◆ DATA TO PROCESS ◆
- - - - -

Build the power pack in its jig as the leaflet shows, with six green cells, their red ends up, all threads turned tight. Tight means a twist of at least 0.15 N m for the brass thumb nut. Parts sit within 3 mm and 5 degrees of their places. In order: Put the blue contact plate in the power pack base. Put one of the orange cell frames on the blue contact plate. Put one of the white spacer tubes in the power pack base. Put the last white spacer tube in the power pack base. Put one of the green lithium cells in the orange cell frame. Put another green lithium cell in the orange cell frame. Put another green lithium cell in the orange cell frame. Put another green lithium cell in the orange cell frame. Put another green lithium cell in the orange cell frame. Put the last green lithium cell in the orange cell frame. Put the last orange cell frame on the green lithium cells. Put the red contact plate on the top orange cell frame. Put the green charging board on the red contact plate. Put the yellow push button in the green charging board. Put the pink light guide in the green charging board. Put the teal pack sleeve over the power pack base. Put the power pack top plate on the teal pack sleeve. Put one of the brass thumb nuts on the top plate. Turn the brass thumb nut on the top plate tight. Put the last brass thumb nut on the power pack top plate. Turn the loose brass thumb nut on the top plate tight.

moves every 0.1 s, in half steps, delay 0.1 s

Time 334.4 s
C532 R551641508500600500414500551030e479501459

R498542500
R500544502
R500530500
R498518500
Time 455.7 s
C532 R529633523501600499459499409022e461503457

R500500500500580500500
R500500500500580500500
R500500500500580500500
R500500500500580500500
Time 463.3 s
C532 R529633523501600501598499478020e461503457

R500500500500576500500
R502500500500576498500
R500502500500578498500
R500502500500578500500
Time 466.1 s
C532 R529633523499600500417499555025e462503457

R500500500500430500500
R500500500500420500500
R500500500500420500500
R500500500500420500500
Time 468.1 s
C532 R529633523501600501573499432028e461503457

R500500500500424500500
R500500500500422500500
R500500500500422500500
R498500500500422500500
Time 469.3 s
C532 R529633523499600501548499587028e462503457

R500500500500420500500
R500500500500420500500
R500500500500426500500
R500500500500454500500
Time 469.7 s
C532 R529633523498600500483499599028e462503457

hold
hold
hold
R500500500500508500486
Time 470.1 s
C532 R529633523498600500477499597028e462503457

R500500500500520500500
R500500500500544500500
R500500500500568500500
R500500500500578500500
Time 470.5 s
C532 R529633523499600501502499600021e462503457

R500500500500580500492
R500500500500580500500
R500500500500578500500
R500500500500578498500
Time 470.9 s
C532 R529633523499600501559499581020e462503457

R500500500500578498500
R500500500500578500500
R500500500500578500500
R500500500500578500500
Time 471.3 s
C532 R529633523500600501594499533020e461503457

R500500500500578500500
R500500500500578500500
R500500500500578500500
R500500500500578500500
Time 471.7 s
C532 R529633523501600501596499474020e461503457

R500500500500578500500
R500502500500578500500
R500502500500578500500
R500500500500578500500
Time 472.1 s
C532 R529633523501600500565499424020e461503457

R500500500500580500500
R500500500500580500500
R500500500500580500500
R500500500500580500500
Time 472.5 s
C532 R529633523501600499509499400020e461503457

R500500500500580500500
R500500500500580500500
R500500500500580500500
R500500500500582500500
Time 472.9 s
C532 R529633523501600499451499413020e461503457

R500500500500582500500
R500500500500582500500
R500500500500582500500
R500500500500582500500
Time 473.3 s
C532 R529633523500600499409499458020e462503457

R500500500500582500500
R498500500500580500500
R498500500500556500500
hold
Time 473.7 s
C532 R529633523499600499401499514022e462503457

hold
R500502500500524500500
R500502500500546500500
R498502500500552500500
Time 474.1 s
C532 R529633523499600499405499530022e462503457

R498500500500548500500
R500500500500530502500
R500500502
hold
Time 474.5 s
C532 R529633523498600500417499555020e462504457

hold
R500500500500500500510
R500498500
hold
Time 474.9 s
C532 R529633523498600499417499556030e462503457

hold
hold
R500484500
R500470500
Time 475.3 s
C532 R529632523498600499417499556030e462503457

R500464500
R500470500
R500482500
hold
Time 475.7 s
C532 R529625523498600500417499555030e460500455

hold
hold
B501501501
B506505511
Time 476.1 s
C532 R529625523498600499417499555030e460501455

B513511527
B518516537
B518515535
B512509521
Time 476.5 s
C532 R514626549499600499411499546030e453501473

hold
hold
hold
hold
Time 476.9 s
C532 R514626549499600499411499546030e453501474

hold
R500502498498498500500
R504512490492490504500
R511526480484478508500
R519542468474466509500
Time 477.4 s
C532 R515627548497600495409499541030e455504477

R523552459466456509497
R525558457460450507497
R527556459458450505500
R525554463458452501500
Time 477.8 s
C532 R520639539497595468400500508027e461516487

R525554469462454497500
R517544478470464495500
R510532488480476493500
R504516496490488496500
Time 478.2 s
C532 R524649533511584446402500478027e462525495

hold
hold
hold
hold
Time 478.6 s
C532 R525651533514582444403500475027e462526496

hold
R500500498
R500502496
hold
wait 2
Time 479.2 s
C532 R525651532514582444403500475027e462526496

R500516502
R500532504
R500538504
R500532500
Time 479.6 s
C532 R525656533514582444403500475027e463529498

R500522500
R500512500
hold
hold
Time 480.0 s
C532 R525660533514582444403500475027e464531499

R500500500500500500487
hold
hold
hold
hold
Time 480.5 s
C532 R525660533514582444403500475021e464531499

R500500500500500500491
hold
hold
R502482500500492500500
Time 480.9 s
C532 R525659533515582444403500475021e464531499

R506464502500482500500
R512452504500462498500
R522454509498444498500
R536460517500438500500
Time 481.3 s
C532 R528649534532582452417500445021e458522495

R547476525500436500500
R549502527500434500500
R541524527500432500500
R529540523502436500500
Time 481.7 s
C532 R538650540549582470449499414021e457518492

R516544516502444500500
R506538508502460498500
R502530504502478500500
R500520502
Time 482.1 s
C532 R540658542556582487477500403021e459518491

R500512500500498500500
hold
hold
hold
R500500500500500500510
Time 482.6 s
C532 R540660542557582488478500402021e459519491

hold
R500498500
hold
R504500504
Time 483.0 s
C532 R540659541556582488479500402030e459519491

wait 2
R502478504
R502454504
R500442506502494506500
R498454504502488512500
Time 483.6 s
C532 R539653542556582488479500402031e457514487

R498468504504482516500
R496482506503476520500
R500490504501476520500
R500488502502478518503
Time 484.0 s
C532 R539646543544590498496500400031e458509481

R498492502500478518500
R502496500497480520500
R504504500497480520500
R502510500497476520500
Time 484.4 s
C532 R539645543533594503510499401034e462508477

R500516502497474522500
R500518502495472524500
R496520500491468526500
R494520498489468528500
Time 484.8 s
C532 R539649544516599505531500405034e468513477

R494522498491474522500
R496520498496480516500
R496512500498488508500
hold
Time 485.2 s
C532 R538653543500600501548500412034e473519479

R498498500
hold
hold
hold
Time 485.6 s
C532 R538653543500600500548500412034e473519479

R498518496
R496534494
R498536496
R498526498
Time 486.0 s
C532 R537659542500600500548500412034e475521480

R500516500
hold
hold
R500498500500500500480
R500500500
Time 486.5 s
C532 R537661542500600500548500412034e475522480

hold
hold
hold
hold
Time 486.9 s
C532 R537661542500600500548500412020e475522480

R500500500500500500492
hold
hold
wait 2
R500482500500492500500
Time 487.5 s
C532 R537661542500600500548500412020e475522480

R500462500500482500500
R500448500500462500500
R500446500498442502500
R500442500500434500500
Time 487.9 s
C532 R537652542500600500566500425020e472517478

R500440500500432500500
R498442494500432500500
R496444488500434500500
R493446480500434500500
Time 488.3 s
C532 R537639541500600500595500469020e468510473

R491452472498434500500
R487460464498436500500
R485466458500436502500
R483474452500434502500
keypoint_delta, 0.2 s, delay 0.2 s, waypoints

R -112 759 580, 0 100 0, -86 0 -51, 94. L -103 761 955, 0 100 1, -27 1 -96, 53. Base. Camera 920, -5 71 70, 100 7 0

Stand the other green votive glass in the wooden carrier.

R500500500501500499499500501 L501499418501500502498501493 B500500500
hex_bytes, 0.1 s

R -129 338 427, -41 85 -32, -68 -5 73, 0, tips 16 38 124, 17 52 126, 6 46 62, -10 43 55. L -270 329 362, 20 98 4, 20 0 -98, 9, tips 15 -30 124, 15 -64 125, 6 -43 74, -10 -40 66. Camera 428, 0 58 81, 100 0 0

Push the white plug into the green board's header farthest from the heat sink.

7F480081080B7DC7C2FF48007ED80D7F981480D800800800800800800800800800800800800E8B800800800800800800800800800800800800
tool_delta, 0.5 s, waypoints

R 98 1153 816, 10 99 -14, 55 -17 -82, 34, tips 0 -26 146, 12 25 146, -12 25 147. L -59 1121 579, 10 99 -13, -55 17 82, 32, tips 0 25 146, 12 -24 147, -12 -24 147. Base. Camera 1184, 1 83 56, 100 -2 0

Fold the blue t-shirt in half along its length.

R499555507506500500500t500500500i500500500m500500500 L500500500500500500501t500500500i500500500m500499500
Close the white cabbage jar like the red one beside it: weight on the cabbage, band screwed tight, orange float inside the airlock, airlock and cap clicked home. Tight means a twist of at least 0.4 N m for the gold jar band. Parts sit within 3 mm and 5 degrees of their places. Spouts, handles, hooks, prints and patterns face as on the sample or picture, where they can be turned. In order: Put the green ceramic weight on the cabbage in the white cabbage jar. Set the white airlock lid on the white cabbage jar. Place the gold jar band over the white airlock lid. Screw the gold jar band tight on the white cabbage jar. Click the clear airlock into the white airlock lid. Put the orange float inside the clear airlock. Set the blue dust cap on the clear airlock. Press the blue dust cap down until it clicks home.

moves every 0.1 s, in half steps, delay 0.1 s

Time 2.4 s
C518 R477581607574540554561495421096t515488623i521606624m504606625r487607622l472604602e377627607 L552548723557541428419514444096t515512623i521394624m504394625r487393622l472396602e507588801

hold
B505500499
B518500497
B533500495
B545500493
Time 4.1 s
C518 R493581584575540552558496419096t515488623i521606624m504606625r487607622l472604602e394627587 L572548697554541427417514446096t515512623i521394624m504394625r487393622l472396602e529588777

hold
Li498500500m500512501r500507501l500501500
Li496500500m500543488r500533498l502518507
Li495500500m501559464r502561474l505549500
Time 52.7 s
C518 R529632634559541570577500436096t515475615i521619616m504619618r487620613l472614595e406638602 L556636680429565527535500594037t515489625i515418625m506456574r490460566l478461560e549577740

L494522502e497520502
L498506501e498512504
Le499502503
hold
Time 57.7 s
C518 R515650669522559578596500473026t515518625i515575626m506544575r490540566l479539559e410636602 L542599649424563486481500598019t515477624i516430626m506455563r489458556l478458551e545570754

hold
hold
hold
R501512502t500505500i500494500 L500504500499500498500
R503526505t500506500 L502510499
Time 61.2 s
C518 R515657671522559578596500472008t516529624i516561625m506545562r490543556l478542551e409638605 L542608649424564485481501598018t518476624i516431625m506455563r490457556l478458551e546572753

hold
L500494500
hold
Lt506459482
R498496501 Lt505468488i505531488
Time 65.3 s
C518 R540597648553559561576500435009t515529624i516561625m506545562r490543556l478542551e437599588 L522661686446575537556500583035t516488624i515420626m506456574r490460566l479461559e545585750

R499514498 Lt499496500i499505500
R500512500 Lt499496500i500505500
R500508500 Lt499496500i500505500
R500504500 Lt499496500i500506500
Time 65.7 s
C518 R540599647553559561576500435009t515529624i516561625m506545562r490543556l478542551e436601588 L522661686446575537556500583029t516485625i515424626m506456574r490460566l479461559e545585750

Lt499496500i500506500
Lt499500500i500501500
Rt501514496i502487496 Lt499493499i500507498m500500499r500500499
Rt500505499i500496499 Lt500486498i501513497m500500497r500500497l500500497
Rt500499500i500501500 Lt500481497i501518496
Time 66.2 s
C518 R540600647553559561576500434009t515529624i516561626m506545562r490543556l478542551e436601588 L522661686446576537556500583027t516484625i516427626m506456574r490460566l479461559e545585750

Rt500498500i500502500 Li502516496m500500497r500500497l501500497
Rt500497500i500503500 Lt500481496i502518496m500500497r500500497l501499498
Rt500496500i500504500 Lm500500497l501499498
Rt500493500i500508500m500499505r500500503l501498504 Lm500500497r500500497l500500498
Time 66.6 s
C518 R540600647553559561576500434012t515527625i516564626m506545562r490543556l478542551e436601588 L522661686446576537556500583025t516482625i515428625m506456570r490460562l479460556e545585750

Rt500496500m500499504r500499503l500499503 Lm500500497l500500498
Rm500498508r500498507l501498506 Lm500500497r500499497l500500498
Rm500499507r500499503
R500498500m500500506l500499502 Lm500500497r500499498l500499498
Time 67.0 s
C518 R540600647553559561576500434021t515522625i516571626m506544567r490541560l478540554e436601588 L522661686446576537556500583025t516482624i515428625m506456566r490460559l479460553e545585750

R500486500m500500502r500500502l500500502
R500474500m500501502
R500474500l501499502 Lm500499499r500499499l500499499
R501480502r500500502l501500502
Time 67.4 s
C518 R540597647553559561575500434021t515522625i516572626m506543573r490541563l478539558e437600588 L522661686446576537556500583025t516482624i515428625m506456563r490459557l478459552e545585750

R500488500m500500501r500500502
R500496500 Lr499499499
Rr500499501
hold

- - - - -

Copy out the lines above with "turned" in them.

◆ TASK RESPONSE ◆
Build the power pack in its jig as the leaflet shows, with six green cells, their red ends up, all threads turned tight. Tight means a twist of at least 0.15 N m for the brass thumb nut. Parts sit within 3 mm and 5 degrees of their places. In order: Put the blue contact plate in the power pack base. Put one of the orange cell frames on the blue contact plate. Put one of the white spacer tubes in the power pack base. Put the last white spacer tube in the power pack base. Put one of the green lithium cells in the orange cell frame. Put another green lithium cell in the orange cell frame. Put another green lithium cell in the orange cell frame. Put another green lithium cell in the orange cell frame. Put another green lithium cell in the orange cell frame. Put the last green lithium cell in the orange cell frame. Put the last orange cell frame on the green lithium cells. Put the red contact plate on the top orange cell frame. Put the green charging board on the red contact plate. Put the yellow push button in the green charging board. Put the pink light guide in the green charging board. Put the teal pack sleeve over the power pack base. Put the power pack top plate on the teal pack sleeve. Put one of the brass thumb nuts on the top plate. Turn the brass thumb nut on the top plate tight. Put the last brass thumb nut on the power pack top plate. Turn the loose brass thumb nut on the top plate tight.
Close the white cabbage jar like the red one beside it: weight on the cabbage, band screwed tight, orange float inside the airlock, airlock and cap clicked home. Tight means a twist of at least 0.4 N m for the gold jar band. Parts sit within 3 mm and 5 degrees of their places. Spouts, handles, hooks, prints and patterns face as on the sample or picture, where they can be turned. In order: Put the green ceramic weight on the cabbage in the white cabbage jar. Set the white airlock lid on the white cabbage jar. Place the gold jar band over the white airlock lid. Screw the gold jar band tight on the white cabbage jar. Click the clear airlock into the white airlock lid. Put the orange float inside the clear airlock. Set the blue dust cap on the clear airlock. Press the blue dust cap down until it clicks home.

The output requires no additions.